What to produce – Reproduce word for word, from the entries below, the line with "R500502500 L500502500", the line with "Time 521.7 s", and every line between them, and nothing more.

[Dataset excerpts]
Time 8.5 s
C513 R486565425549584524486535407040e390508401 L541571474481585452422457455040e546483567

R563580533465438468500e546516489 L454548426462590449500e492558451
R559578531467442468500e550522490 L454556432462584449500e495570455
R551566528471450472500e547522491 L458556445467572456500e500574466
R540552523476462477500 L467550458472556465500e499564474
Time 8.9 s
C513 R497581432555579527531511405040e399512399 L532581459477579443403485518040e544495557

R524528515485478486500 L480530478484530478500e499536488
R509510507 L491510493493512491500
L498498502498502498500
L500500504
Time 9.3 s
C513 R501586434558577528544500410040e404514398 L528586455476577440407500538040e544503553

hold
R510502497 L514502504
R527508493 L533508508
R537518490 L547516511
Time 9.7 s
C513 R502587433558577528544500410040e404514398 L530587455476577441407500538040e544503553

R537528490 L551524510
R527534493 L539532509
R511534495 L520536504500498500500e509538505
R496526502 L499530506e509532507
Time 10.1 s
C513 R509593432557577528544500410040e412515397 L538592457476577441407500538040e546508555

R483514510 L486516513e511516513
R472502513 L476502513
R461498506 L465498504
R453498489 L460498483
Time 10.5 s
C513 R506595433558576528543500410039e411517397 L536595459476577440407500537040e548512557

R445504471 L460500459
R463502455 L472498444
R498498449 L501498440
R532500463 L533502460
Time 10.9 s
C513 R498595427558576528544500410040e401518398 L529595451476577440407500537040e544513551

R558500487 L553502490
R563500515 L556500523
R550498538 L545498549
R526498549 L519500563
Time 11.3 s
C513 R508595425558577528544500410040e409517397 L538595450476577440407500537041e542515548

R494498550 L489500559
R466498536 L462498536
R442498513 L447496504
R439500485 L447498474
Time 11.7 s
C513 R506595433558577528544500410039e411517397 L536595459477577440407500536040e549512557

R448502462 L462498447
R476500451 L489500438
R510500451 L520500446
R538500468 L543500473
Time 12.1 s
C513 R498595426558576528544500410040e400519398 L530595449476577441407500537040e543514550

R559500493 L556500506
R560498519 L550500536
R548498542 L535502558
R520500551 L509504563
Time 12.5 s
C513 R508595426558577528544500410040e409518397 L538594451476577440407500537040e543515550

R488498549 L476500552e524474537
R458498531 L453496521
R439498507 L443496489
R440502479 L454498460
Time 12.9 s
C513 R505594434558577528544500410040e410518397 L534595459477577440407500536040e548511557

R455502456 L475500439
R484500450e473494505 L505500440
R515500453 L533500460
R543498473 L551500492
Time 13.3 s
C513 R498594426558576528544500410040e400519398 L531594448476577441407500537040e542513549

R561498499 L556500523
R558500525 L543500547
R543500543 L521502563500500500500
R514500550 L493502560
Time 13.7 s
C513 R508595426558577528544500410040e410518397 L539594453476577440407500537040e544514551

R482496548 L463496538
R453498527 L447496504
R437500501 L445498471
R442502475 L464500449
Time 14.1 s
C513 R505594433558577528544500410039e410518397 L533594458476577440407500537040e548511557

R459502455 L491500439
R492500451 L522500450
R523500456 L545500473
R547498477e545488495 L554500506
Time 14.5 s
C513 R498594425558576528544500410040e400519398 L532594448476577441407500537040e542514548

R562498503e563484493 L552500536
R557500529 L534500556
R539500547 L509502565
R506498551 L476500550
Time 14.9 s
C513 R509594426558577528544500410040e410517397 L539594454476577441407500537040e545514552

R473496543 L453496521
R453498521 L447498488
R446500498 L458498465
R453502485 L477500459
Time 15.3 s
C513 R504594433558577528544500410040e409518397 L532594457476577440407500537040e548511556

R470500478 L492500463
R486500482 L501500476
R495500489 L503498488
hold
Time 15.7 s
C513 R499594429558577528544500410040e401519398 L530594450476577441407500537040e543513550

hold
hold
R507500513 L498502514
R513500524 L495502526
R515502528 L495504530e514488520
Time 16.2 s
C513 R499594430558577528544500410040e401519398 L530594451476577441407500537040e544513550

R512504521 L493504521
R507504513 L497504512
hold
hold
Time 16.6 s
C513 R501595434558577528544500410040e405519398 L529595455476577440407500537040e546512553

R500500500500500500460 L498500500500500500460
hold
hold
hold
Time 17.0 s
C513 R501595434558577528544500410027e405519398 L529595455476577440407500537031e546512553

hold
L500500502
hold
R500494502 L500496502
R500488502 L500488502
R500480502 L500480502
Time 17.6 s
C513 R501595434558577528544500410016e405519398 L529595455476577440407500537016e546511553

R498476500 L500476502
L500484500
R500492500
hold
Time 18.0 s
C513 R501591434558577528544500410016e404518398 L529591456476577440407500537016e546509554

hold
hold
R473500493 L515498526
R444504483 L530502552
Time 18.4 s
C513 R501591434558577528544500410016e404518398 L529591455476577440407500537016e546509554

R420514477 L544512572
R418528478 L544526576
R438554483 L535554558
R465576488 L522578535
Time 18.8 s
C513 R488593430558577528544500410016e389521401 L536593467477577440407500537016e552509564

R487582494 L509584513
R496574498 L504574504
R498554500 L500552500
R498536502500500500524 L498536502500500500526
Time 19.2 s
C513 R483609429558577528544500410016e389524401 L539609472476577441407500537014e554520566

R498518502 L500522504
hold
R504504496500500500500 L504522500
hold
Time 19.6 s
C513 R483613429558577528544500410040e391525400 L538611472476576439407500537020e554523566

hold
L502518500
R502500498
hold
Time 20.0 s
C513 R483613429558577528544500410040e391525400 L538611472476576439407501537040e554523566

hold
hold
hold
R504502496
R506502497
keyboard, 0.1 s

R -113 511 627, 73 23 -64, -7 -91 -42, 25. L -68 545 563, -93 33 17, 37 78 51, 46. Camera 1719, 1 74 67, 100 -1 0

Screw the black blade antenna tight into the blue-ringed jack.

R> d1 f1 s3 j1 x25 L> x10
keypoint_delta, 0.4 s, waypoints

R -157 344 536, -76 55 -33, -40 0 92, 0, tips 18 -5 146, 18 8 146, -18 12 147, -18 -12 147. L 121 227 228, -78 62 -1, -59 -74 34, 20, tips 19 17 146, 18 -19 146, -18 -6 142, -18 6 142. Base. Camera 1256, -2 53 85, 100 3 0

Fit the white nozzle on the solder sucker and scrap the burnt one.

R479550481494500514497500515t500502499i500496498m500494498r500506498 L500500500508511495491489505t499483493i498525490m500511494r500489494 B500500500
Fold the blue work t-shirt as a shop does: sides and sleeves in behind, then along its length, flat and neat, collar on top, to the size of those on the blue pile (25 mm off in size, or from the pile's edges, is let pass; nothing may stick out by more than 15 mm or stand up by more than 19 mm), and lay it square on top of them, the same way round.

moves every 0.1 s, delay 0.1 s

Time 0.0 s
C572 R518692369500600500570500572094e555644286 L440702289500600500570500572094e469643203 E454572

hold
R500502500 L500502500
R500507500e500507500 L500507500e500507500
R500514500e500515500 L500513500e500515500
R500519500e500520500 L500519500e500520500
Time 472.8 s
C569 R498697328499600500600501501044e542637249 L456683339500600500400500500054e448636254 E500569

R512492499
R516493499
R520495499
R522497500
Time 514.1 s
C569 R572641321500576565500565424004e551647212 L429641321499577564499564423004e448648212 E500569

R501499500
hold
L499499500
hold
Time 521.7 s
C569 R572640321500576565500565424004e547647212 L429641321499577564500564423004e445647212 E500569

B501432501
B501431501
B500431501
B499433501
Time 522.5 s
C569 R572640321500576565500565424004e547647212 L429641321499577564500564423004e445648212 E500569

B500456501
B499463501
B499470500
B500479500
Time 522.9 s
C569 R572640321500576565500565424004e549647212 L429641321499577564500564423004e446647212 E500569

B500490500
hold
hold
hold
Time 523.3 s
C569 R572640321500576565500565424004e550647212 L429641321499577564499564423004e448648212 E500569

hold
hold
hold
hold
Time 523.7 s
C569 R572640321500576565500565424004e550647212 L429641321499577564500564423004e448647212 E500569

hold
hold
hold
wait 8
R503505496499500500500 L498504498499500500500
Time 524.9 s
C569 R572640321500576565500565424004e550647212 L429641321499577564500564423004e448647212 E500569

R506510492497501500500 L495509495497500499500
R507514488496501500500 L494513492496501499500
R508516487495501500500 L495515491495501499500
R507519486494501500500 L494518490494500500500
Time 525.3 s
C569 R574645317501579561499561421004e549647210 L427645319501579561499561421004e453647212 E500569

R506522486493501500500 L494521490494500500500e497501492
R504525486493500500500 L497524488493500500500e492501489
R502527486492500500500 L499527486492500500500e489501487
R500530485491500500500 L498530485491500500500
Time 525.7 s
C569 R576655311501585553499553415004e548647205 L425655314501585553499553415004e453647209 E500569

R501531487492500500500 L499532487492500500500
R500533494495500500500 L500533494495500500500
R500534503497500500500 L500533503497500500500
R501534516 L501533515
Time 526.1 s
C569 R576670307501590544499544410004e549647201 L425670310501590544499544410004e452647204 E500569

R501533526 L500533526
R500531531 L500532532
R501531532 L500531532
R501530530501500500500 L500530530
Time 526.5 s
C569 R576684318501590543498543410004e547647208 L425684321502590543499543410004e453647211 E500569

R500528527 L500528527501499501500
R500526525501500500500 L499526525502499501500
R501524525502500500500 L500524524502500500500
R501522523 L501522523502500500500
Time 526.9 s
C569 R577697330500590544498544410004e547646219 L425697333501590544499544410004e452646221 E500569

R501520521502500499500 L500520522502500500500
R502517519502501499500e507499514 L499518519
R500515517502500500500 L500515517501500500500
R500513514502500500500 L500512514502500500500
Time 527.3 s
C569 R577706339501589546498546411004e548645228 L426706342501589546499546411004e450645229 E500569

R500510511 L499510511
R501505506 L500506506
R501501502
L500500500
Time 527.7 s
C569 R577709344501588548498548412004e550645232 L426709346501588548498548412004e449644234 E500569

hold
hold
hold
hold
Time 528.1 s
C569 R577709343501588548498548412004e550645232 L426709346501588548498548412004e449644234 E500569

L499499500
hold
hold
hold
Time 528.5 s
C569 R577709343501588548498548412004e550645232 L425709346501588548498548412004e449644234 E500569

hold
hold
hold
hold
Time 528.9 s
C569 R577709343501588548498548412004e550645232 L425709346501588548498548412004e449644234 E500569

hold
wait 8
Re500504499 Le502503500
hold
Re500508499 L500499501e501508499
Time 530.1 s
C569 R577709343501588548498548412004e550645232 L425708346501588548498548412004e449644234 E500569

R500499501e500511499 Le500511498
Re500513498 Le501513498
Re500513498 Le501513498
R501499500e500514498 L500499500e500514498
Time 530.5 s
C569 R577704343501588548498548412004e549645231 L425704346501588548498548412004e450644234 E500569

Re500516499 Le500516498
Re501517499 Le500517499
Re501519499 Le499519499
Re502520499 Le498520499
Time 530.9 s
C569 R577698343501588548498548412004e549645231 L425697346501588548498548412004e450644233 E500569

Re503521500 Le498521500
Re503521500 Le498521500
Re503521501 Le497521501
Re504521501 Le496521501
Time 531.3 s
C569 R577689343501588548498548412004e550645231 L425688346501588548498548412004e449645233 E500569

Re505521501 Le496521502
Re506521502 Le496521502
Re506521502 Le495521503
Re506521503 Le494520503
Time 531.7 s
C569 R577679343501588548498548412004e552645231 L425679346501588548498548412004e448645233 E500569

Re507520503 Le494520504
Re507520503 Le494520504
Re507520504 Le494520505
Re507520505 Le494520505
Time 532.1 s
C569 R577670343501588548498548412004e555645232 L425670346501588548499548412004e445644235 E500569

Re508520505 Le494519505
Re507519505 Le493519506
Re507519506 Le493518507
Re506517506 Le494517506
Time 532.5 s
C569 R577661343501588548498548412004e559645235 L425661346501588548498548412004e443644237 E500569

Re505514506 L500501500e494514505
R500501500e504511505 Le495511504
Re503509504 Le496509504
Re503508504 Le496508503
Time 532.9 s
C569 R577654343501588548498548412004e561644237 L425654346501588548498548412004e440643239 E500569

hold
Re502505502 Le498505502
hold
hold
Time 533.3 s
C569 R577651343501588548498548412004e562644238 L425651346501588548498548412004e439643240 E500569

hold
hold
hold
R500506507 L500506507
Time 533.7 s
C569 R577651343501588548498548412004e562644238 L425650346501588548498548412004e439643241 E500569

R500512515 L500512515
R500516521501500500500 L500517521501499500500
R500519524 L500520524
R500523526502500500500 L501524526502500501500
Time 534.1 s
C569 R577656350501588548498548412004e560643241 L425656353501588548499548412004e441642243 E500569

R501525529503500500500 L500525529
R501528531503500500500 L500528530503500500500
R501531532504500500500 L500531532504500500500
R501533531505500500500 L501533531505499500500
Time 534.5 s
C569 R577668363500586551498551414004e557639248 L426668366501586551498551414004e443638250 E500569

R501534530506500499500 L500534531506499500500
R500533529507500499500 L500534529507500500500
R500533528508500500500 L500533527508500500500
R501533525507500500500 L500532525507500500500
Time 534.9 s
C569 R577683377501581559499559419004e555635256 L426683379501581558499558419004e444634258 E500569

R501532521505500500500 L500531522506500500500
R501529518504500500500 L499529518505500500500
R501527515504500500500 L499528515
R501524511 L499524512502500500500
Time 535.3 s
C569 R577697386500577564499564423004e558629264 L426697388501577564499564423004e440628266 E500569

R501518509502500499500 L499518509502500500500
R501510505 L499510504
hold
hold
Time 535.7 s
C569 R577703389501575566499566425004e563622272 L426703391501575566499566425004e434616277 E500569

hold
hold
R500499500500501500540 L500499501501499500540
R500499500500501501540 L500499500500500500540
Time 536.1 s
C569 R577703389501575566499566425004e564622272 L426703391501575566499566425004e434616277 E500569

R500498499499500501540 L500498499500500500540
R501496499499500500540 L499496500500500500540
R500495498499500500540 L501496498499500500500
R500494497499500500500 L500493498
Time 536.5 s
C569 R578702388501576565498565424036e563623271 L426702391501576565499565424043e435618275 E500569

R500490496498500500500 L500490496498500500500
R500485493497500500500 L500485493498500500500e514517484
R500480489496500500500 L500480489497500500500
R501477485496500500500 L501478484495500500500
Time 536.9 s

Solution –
R500502500 L500502500
R500507500e500507500 L500507500e500507500
R500514500e500515500 L500513500e500515500
R500519500e500520500 L500519500e500520500
Time 472.8 s
C569 R498697328499600500600501501044e542637249 L456683339500600500400500500054e448636254 E500569

R512492499
R516493499
R520495499
R522497500
Time 514.1 s
C569 R572641321500576565500565424004e551647212 L429641321499577564499564423004e448648212 E500569

R501499500
hold
L499499500
hold
Time 521.7 s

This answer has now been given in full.